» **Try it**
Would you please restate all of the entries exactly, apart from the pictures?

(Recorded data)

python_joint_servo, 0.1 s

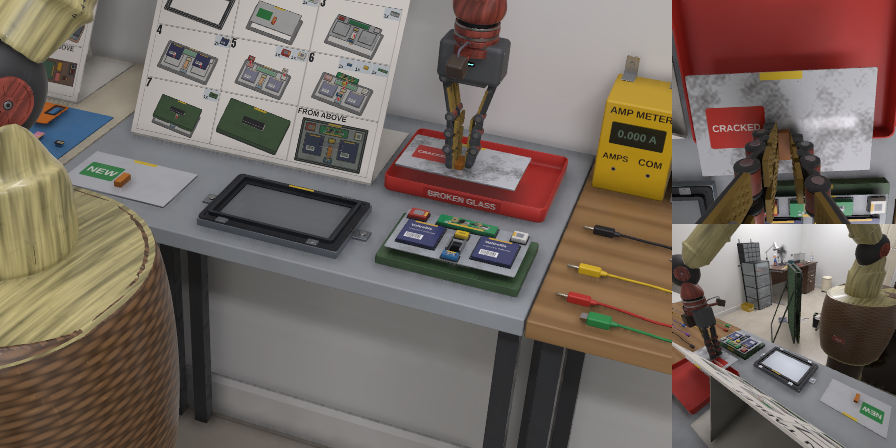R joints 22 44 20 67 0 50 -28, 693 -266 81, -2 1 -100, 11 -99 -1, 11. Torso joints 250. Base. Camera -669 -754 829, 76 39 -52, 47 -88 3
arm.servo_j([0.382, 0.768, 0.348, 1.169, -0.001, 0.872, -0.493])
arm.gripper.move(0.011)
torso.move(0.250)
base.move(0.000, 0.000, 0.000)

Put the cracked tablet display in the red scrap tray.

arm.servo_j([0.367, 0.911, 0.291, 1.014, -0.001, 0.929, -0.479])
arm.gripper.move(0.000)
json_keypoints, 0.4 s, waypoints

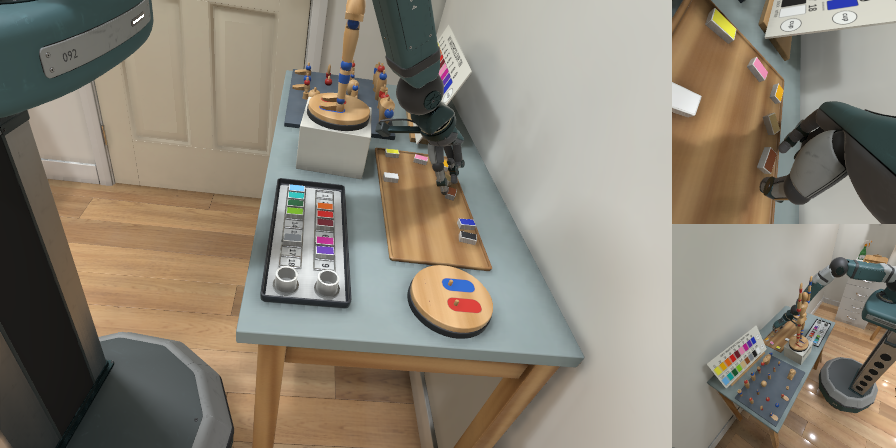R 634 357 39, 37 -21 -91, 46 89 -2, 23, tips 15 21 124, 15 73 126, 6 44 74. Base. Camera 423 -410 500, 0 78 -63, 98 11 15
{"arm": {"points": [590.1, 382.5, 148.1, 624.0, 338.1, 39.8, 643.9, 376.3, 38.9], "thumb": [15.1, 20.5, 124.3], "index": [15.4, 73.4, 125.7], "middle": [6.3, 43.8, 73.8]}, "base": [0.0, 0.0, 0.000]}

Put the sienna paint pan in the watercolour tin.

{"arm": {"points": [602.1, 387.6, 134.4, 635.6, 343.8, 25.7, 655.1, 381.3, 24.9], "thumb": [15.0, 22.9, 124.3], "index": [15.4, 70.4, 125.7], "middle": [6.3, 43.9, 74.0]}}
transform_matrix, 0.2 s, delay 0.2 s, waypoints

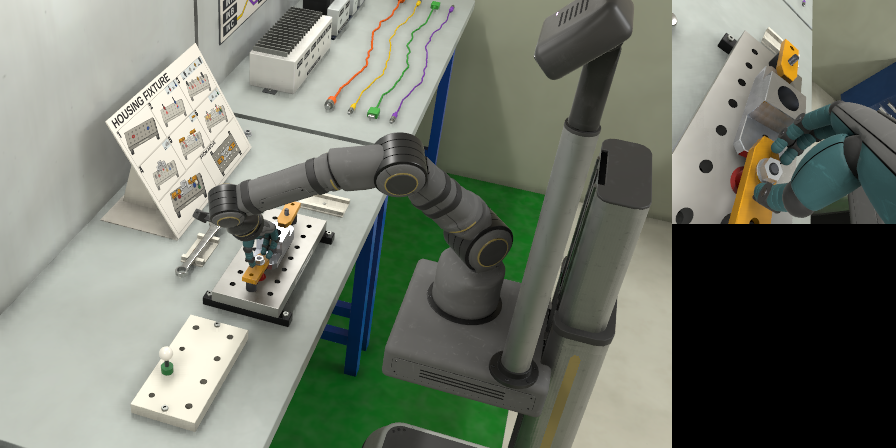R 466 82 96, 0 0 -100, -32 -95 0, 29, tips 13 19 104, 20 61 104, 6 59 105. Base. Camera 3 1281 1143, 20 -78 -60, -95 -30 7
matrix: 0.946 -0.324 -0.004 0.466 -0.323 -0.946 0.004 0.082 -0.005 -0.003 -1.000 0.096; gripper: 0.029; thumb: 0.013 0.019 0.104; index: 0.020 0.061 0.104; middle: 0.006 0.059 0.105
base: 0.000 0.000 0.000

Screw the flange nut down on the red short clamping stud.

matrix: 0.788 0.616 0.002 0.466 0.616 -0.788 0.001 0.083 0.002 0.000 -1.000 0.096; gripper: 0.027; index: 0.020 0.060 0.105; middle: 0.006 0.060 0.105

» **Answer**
python_joint_servo, 0.1 s

R joints 22 44 20 67 0 50 -28, 693 -266 81, -2 1 -100, 11 -99 -1, 11. Torso joints 250. Base. Camera -669 -754 829, 76 39 -52, 47 -88 3
arm.servo_j([0.382, 0.768, 0.348, 1.169, -0.001, 0.872, -0.493])
arm.gripper.move(0.011)
torso.move(0.250)
base.move(0.000, 0.000, 0.000)

Put the cracked tablet display in the red scrap tray.

arm.servo_j([0.367, 0.911, 0.291, 1.014, -0.001, 0.929, -0.479])
arm.gripper.move(0.000)
json_keypoints, 0.4 s, waypoints

R 634 357 39, 37 -21 -91, 46 89 -2, 23, tips 15 21 124, 15 73 126, 6 44 74. Base. Camera 423 -410 500, 0 78 -63, 98 11 15
{"arm": {"points": [590.1, 382.5, 148.1, 624.0, 338.1, 39.8, 643.9, 376.3, 38.9], "thumb": [15.1, 20.5, 124.3], "index": [15.4, 73.4, 125.7], "middle": [6.3, 43.8, 73.8]}, "base": [0.0, 0.0, 0.000]}

Put the sienna paint pan in the watercolour tin.

{"arm": {"points": [602.1, 387.6, 134.4, 635.6, 343.8, 25.7, 655.1, 381.3, 24.9], "thumb": [15.0, 22.9, 124.3], "index": [15.4, 70.4, 125.7], "middle": [6.3, 43.9, 74.0]}}
transform_matrix, 0.2 s, delay 0.2 s, waypoints

R 466 82 96, 0 0 -100, -32 -95 0, 29, tips 13 19 104, 20 61 104, 6 59 105. Base. Camera 3 1281 1143, 20 -78 -60, -95 -30 7
matrix: 0.946 -0.324 -0.004 0.466 -0.323 -0.946 0.004 0.082 -0.005 -0.003 -1.000 0.096; gripper: 0.029; thumb: 0.013 0.019 0.104; index: 0.020 0.061 0.104; middle: 0.006 0.059 0.105
base: 0.000 0.000 0.000

Screw the flange nut down on the red short clamping stud.

matrix: 0.788 0.616 0.002 0.466 0.616 -0.788 0.001 0.083 0.002 0.000 -1.000 0.096; gripper: 0.027; index: 0.020 0.060 0.105; middle: 0.006 0.060 0.105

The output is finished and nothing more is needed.